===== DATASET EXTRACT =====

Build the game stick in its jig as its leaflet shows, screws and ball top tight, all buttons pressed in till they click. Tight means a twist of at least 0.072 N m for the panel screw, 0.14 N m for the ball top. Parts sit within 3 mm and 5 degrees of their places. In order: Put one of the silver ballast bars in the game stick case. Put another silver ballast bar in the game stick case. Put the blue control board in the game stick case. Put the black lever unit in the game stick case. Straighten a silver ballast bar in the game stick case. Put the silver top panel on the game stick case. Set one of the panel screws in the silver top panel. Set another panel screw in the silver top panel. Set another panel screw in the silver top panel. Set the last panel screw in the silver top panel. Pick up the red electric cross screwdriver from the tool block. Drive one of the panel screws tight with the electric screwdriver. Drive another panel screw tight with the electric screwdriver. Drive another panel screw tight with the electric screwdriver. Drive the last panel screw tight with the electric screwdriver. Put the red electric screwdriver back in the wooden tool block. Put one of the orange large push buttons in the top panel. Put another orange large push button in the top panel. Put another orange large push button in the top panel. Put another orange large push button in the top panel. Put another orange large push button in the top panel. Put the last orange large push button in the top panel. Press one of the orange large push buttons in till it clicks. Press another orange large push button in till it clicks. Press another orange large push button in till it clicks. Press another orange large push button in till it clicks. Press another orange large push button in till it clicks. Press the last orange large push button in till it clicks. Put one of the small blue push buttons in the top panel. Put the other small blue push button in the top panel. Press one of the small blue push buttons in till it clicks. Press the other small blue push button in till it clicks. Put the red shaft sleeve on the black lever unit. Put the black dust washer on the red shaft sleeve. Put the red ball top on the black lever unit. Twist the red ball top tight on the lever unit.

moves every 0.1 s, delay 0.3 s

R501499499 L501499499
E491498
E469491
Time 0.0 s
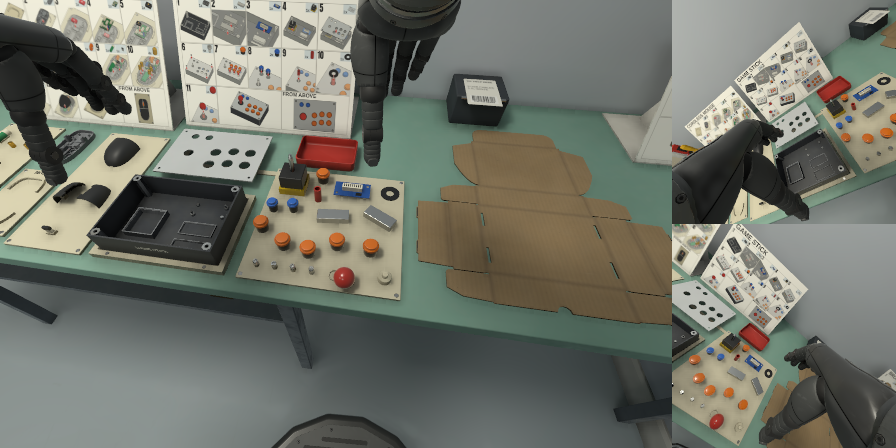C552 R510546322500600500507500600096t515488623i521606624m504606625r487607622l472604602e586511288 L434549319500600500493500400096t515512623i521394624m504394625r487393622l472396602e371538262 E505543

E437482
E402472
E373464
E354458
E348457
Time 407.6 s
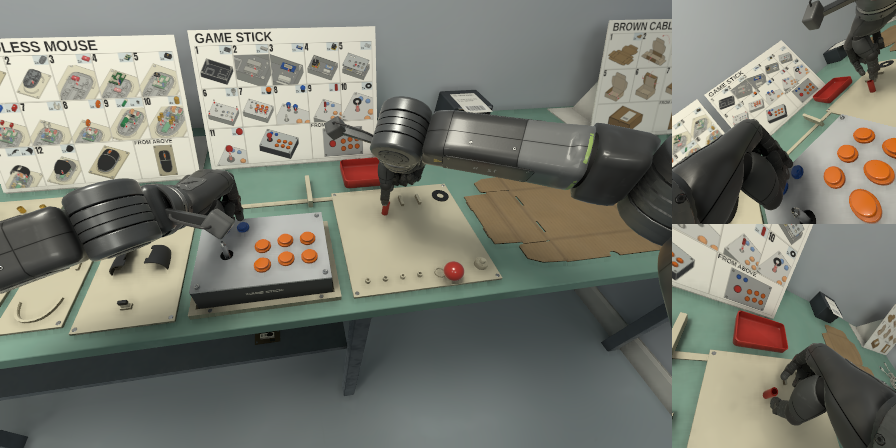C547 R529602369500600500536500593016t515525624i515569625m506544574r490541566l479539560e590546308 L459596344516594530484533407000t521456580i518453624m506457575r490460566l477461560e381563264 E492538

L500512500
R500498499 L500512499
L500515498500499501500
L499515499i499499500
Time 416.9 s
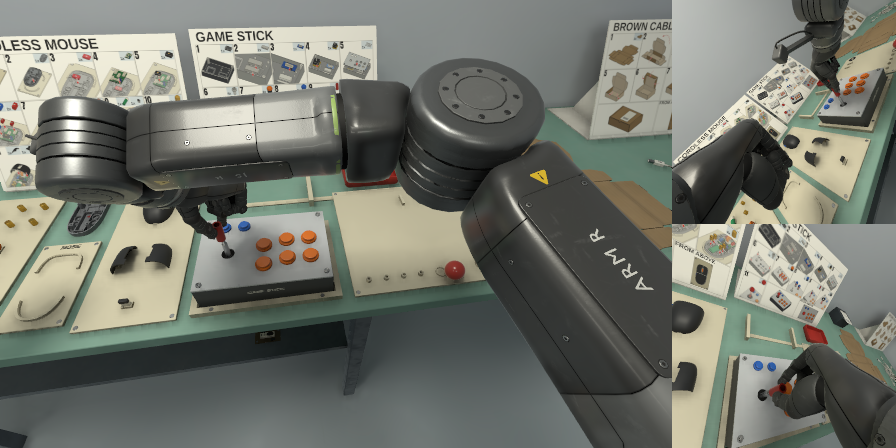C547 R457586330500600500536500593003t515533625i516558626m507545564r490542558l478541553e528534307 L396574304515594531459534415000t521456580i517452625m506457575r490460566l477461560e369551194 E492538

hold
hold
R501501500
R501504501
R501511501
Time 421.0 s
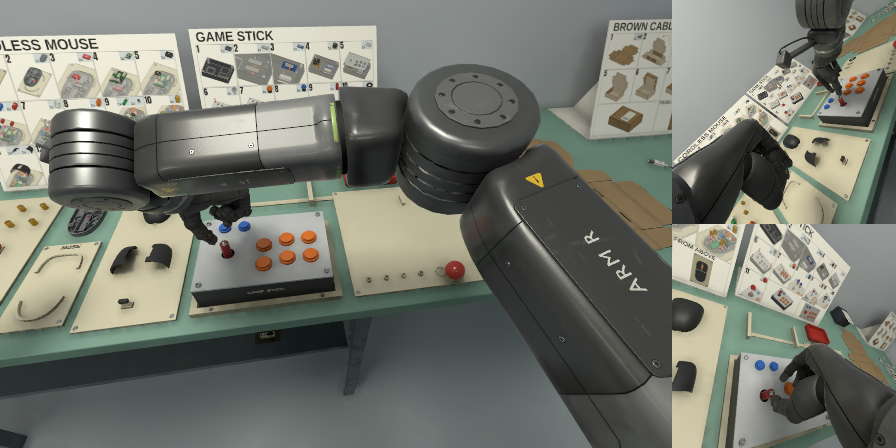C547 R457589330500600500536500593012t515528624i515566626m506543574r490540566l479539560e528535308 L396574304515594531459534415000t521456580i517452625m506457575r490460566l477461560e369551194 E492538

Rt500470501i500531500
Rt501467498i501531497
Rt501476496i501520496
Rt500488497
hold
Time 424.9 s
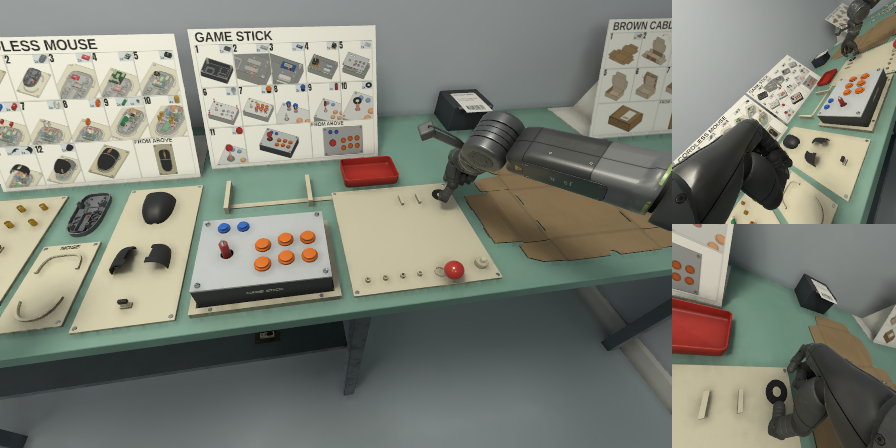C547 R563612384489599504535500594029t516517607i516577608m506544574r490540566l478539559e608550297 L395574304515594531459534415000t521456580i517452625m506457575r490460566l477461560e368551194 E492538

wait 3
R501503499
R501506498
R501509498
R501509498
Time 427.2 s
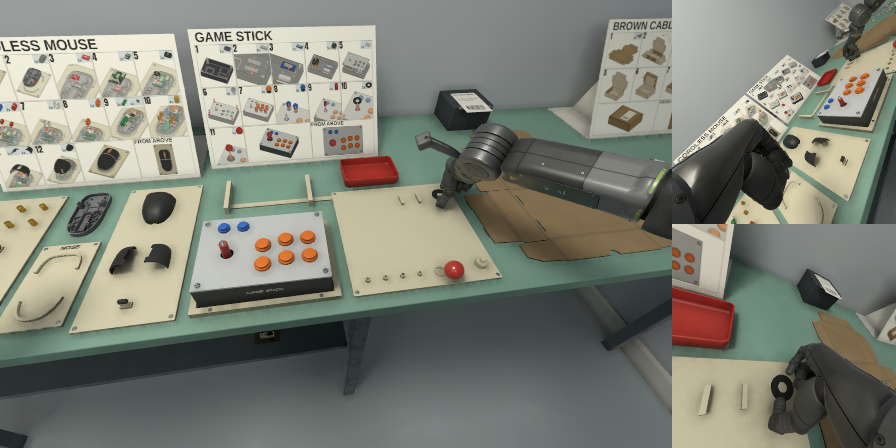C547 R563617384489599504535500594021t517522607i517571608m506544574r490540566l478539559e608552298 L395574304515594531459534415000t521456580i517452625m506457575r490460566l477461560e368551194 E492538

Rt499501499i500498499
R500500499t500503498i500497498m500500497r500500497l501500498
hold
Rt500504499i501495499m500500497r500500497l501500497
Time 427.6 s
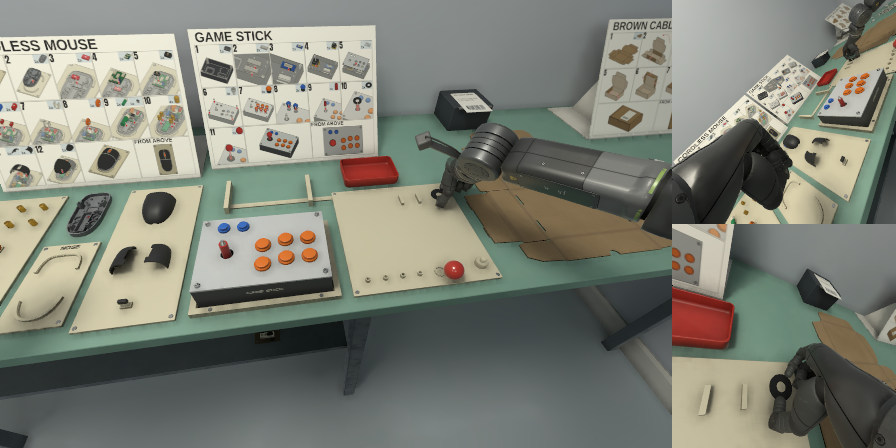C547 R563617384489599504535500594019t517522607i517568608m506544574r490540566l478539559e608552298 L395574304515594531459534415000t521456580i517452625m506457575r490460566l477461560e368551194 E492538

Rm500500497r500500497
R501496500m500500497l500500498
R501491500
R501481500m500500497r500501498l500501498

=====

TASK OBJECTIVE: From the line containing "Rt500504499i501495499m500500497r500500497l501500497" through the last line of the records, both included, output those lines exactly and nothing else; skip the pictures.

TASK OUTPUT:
Rt500504499i501495499m500500497r500500497l501500497
Time 427.6 s
C547 R563617384489599504535500594019t517522607i517568608m506544574r490540566l478539559e608552298 L395574304515594531459534415000t521456580i517452625m506457575r490460566l477461560e368551194 E492538

Rm500500497r500500497
R501496500m500500497l500500498
R501491500
R501481500m500500497r500501498l500501498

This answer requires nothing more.